I've had my small 4.5cm PBT in my 4x2x2 DT for about 2.5 months (after 3 weeks copper treatment).
Has always been eating well and was fattening up.
No displays of aggression with other tankmates (Emporer, Queen, Blue Tang, Purple Tang, Yellow Tang, Royal Gramma, Firefish, Clown - they are all pretty small. This is not a fish/tank size discussion etc - no comments required) except his own reflection.
Always swimming around, picking at rock, nice colouration and visibly stress free.

So with new years coming, i thought i'd feed the tank really well. Different types of pellets, Frozen, Nori - this was Friday afternoon. Everyone was pretty fat.
Saturday afternoon, did another big feed, the PBT still ate, however, but wasn't as excited as usual - his belly was still fat.

So... it's Sun NY day morning and my PBT is dead - why?
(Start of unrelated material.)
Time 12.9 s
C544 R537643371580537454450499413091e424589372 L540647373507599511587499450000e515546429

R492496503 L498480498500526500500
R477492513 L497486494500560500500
30/12/11 - fed (over-fed?) fish
31/12/11 - fed fish again - PBT very fat and not eating much
01/01/12 - PBT dead.

Did he eat too much and just... die?
Can this happen?
 
It might have suffered from some type of blockage. The only way to know for sure would have been to surgically inspect after the fact.
 
Hmm...I've personally never seen a fish over eat till it died. I have had Oscar's that will eat all day, but at a certain point, even they know when to give up. Hopefully Lee will chime in soon with his experience with the subject. I'm thinking it may be from something else, but you never know.
 
Just got a pbt in today so I will be following along. thinking outside the box I wonder if he was harrassed to death by another fish? woudn't be the first time fish decided to have a territorial dispute overnight. and thats not a dig at your choice to stock your tank the way you have! I personaly have 12 clowns I plan to keep in a species only tank and see how they get along in the future.
 
Actually an eating fish can die. The death is from the wrong kinds of foods (foods it can't properly digest) or foods that do not contain the right nutrition. Nature drives a fish being poorly fed to eat and eat more to compensate for the poor diet. I've seen this happen, but not too often. It is the point of the sticky post about 'My fish eats like a pig' being a BAD sign.
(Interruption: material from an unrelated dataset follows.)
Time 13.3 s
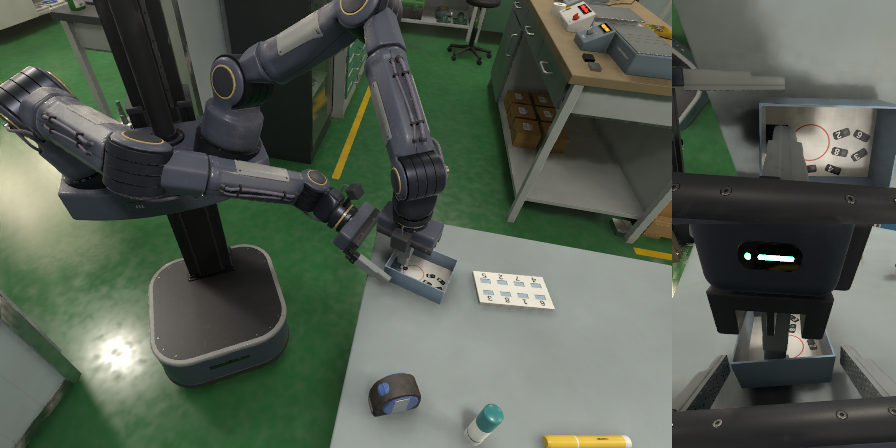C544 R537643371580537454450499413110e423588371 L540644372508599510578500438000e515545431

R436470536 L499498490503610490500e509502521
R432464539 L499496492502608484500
A fish's 'fat' is stored along the dorsal side (top part) of the fish. So if by 'fat' you mean the lower part or 'stomach' area, this is not a sign of being fat -- for any of the fish on your list. This energy reserve takes time to replenish, especially on Tangs and then, it doesn't wax and wane but should always remain there. The dorsal side of the fish would be 'thick.'

Pellets and flake foods contain wheat and land products. These are not digestible by marine fish and are not the right kind of foods to feed. Rarely a fish will die from intestinal blockages or problems with such foods. All the wheat does is pollute the tank and feed more bacteria which compete for the oxygen in the water, with the other marine life forms you'd rather keep. But such products 'fool' the hobbyist. The wheat is counted as part of the protein analysed, but this protein doesn't ever become available or utilized by the fish.
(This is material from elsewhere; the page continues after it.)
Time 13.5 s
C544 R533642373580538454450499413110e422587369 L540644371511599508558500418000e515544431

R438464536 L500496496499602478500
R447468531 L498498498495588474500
All the above are possibilities, but the most likely is that your fish just finally succumbed to its tolerance to captive life. Fish react differently to captivity and some can't handle it and die fast; others die slowly; most adapt well and live longer than they would in the wild. This is, of course, assuming all other angles (water quality, space stressor, tank mate stressors, etc.) have been ruled out.